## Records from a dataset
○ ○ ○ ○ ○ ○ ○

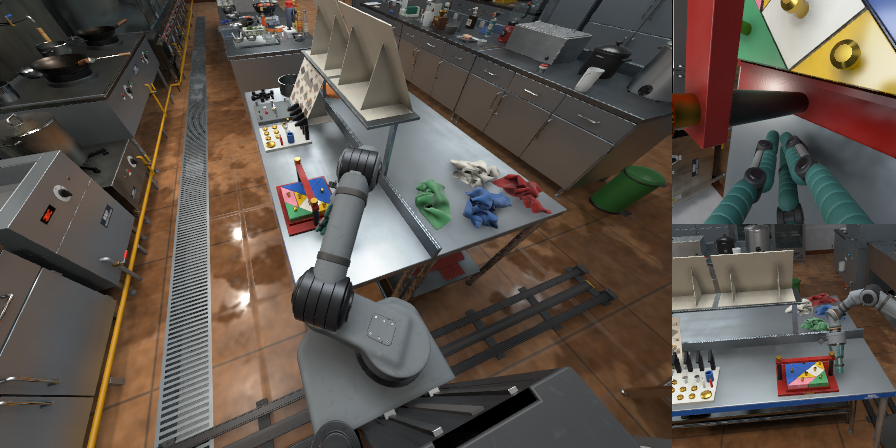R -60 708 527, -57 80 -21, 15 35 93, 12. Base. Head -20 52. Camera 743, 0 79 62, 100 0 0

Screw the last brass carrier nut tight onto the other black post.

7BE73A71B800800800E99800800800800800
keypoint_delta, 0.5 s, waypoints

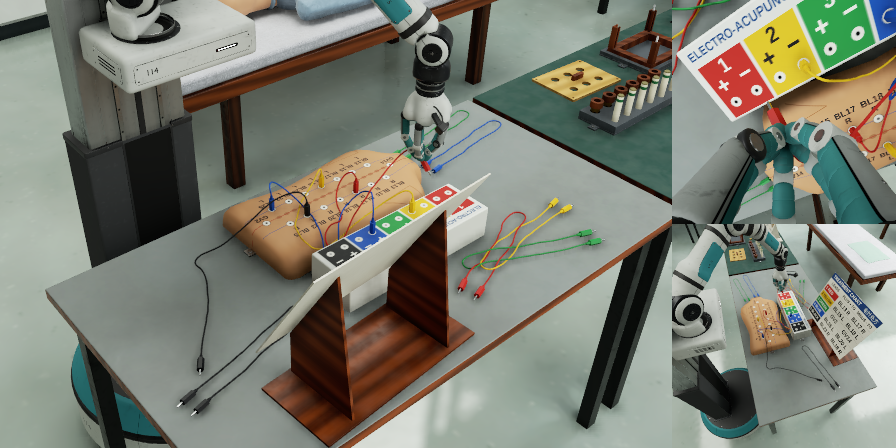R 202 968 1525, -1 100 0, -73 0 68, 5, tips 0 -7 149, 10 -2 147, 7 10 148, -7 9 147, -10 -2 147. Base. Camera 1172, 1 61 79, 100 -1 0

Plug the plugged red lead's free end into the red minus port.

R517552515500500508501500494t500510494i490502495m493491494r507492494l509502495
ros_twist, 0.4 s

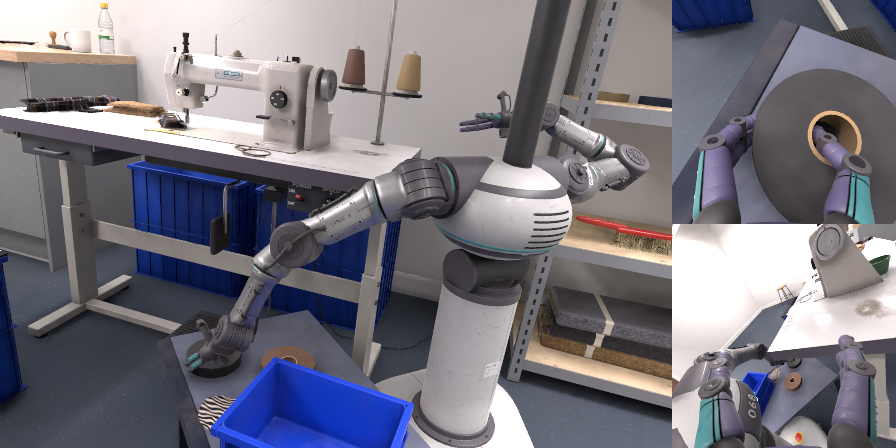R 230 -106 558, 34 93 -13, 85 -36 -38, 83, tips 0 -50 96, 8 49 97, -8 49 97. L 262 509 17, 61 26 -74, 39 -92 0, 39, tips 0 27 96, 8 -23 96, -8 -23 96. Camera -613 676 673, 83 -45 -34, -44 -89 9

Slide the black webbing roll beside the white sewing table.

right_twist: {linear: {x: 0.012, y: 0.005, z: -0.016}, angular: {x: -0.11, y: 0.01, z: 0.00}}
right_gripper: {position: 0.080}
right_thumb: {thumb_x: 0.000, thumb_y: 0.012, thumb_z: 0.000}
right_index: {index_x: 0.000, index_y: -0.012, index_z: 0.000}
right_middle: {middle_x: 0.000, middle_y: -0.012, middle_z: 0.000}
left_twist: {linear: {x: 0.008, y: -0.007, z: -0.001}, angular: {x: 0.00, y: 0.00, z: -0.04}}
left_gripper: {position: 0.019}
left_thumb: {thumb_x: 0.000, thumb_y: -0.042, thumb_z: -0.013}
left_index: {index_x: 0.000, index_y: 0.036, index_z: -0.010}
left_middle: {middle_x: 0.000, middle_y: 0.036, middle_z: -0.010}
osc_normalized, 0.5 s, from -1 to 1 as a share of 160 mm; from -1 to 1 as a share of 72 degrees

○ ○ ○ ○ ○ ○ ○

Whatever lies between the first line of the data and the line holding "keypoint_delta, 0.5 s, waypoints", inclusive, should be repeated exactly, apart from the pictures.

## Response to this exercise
R -60 708 527, -57 80 -21, 15 35 93, 12. Base. Head -20 52. Camera 743, 0 79 62, 100 0 0

Screw the last brass carrier nut tight onto the other black post.

7BE73A71B800800800E99800800800800800
keypoint_delta, 0.5 s, waypoints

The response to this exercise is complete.